Data center maintenance and operations audits – when, why and how should they be carried out?
Regular audits of data center operations and maintenance contracts are essential throughout their life cycle in order to check that procedures are in line with service quality objectives, to optimize them, to update them when contracts are renewed, as well as to reduce costs. When, why and how should they be carried out?
Why and under what circumstances should a maintenance audit be carried out?
As cornerstones of organizations’ information systems, data centers are assets that need to be maintained and improved over the years to ensure that they achieve expected levels of service continuity, security and energy efficiency – that is the whole point of the operations and maintenance actions undertaken.

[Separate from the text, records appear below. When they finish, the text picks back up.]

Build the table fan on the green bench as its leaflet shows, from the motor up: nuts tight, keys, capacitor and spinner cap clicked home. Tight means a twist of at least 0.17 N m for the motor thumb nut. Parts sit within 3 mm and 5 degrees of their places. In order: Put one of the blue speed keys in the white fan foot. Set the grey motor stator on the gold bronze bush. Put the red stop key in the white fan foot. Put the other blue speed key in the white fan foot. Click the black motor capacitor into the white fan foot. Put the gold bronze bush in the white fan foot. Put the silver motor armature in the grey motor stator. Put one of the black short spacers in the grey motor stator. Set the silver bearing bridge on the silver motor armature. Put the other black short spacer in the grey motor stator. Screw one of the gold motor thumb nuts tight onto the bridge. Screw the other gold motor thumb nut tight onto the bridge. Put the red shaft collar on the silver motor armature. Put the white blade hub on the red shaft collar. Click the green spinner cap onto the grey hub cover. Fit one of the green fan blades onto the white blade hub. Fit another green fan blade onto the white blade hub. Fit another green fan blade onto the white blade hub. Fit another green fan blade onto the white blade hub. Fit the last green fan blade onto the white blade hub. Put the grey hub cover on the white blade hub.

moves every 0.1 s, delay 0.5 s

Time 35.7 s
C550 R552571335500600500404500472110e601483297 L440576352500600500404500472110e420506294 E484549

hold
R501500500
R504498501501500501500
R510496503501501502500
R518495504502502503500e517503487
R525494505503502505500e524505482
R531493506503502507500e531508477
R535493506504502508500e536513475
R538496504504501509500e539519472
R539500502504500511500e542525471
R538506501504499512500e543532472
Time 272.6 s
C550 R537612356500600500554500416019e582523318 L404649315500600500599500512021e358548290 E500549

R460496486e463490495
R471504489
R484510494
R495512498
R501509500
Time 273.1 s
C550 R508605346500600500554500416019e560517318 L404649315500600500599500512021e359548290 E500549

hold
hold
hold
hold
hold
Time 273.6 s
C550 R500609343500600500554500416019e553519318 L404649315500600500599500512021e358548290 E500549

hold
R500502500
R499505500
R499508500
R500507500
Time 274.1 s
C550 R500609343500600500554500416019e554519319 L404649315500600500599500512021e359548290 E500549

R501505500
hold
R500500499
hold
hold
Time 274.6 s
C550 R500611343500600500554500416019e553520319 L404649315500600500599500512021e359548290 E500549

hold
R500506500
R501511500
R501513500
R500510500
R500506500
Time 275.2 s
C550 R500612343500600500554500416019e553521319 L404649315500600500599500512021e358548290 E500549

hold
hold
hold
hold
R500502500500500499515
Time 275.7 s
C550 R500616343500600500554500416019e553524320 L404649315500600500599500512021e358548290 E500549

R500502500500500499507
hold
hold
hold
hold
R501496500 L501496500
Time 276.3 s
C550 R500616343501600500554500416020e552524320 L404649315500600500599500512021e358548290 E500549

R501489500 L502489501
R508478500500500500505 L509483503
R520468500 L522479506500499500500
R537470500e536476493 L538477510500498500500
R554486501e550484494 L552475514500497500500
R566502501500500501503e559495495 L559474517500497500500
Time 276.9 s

Whether carried out internally or externally, these actions involve regular milestones. Many circumstances may therefore lead to a maintenance and operations audit being conducted on a data center, including a change of personnel at the site, the more or less frequent occurrence of performance or availability problems, facilities failing to meet changing needs, the desire to reduce operating costs or even a review – of what has worked well or less well – at the time of renewal of the operations and maintenance contract.
In all cases, the purpose of a maintenance and operations audit is to measure the difference between what is expected and what is actually done, in order to define the levers for potential improvements, as well as to have a concrete basis for defining or redefining priorities.
What does this audit involve?
The maintenance and operations audit is a very comprehensive procedure covering contractual, procedural and, of course, technical aspects. It involves:
- analyses (audit of the room, inventory of technical equipment and operating and maintenance procedures and protocols);
- assessment of the existing situation (audit of maintenance and of contracts signed with the various service providers, assessment and testing of their work, identification of security weaknesses, business continuity and recovery in the event of an incident);
- proposals for potential areas for improvement (recommendations and improvement programs, estimation of achievable gains: service quality, reduction of operating costs, etc.).
It is conducted in two phases, one theoretical and the other practical.
Phase 1: documentary study
To ensure a comprehensive overview of the facilities, procedures and interventions, a data center maintenance and operations audit begins with a study of the as-built records, including dimensioning, site operations, alignment with functional needs (Tier III, etc.). It then analyzes the operating documents: procedures implemented at the site (access, climbing, response cards, etc.), services (maintenance service request tickets), compliance with service level agreements (SLAs) for response and repair times, monitoring of energy consumption and the spare parts inventory, as well as significant events (staff changes, on-call periods, breakdowns, replacements, main corrective and preventive tasks carried out, quotations issued by service providers, etc.).
The purpose of this documentary study is to ensure that operations and maintenance are carried out according to industry standards and in accordance with what had been planned, over a given period. For instance, documents that are missing or have been inadequately completed may indicate a certain lack of discipline in the performance of dedicated maintenance and operations tasks, which implies digging deeper during the site visit.
Phase 2: technical site inspection
A technical inspection of the site is required, regardless of the result of the documentary study. The purpose of the inspection is to ensure that the documentation is consistent with the current state of the site (equipment in operation and work undertaken), to carry out a complete inventory of equipment (electrical supply systems, air-conditioning, inverters, etc.) and its condition (elements not loaded, dirty filters, etc.).
In general, this technical inspection should also be an opportunity to understand the addition of equipment over time (why, how, to meet what needs, what maintenance is involved?), to assess the supervision tools and alarms in place, and to concretely assess the corrective and preventive maintenance services provided (variance compared with the contents of maintenance service request tickets).
In conclusion, the information gathered during the audit should give organizations a better understanding of the costs associated with their data center, and to make the right operations and maintenance decisions, in order to improve performance and extend the lifespan of their equipment as much as possible.